В десять Аня с замиранием сердца спустилась вниз, но Павел если и знал об ужине, то ничем этого не показал, и девушка успокоилась — пронесло. Вальди весело мотал хвостом, счастливый, что его взяли с собой, солнышко опять радовало серый Питер, разбрасывая лучи по стеклам едущих навстречу машин, а впереди ждал новый рабочий день, и Аня сидела, улыбаясь своим мыслям. Все обязательно наладится. И новый мир окажется подходящим, и она обязательно сходит в остальные миры, кроме одного, того самого, с теневиками. И займется рисованием. Да мало ли чем можно будет заняться с такой работой?!
Глава двенадцатая
Клавдия Петровна открывала дверь слегка трясущимися от волнения руками. Все было готово к визиту гостей: суп сварен, в духовке томилась курочка под грибным соусом, а на плите еще недавно скворчала картошка. Селедка под шубой пропитывалась майонезом, и даже бутылка беленькой остывала в холодильнике. Клавдия Петровна почему-то была свято уверена, что именно ее потребляют фсбэшники. А если и нет, вино и коньяк можно достать из буфета.
— Анечка!
И в тесной прихожей стало теснее ровно в два раза: на Анну Сергеевну и ее сына Андрея Николаевича.
— Андрюша, вырос-то как! — всплеснула руками Клавдия Петровна.
Высокий, с цепким взглядом холодных серых глаз, коротко стриженый мужчина совсем не напоминал того веселого пацана, вечно попадающего в неприятности из-за острого чувства справедливости этого далеко не справедливого мира. Ох и непросто пришлось с ним в свое время Анне Сергеевне! Вспомнить хотя бы ту старушку, травившую собак и кошек в их дворе — а вдруг они заразят ее Масика? — к двери которой потом целый год шло настоящее паломничество котов из-за регулярно выливаемой на коврик валерьянки. А борьба с машинами, заезжающими на детскую площадку? А школьное восстание против учителя физкультуры, издевавшегося над детьми? Да… много всего было и смешного, и не очень.
Сейчас перед ней стоял взрослый, состоявшийся мужчина, успевший, судя по горьким морщинкам около рта, познать и разочарование, и предательство в жизни.
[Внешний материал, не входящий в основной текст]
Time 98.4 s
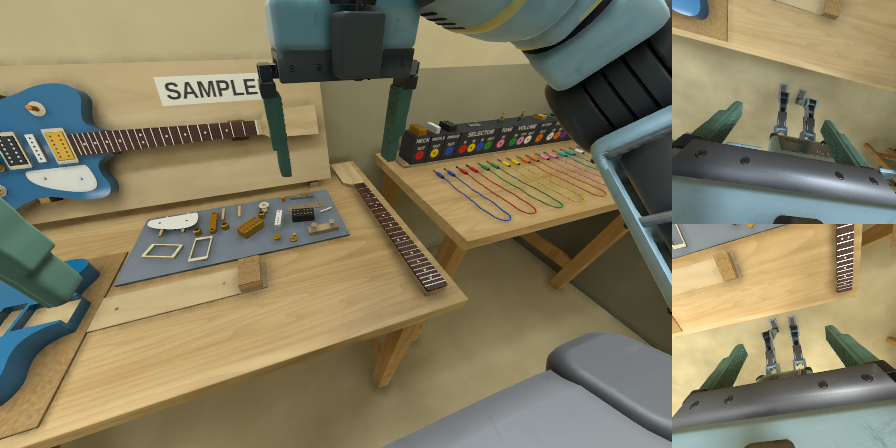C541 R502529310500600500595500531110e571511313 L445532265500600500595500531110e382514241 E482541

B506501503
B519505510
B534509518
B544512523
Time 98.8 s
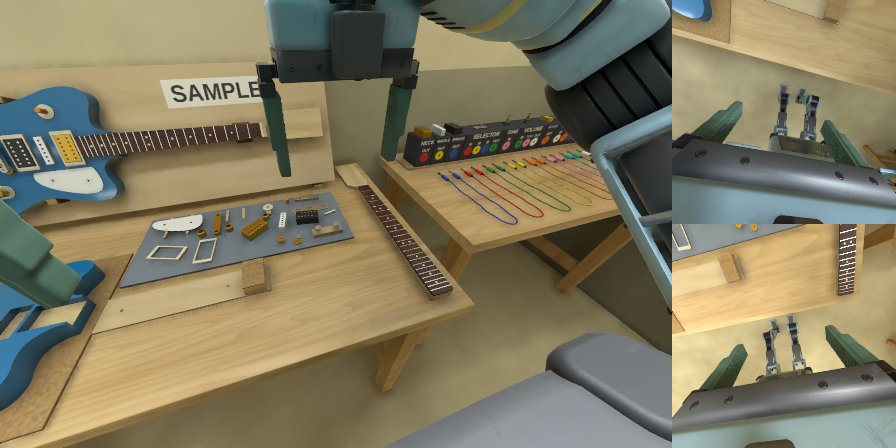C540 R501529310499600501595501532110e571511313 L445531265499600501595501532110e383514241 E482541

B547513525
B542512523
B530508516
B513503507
— Теть Клава, — мужчина вручил Хозяйке торт, галантно поклонился. Клавдия Петровна вдруг засмущалась и упорхнула на кухню — накрывать стол.
Когда-то давно они с Травкой мечтали поженить детей.
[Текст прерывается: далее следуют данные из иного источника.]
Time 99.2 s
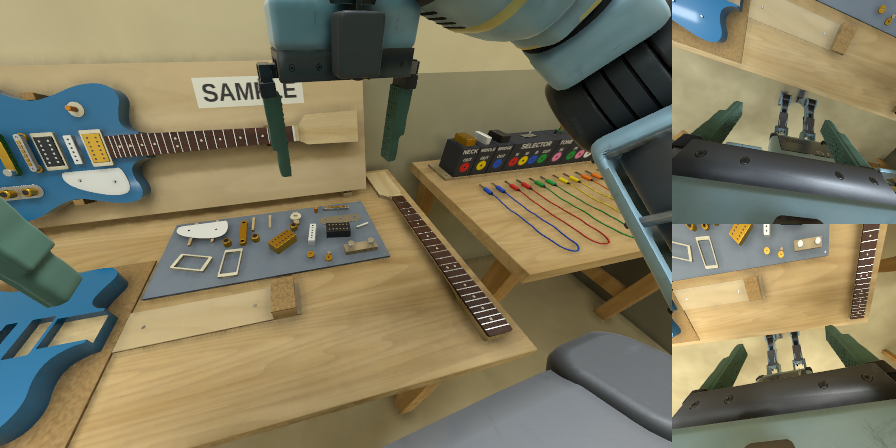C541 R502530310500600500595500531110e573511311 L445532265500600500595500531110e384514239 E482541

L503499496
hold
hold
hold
— Смотри, какая у тебя красавица растет, — говаривала бывало Анна Сергеевна, — ну хоть один из моих оболтусов да разглядит такое чудо, а там, глядишь, и породнимся. Не разглядели, не сложилось. Старший, насколько знала Клава, был прочно повязан тремя детьми, зато младший успел жениться на московской дамочке, как ее неодобрительно называла Травка, и развестись.
За столом они обсудили погоду, приближающийся Новый год, троих внуков Анны Сергеевны, и лишь за чаем, от алкоголя гости отказались, Андрей перешел к делу.
— Умеете вы удивлять, — сказал он, доставая из кармана листок бумаги. — Ну ладно ты, мам, всегда к детективам слабость имела, но вы, теть Клав, — и он неодобрительно вздохнул с видом государственного мужа, имевшего давний и прочный опыт в подобных делах, к которым доступ старушкам был строго воспрещен.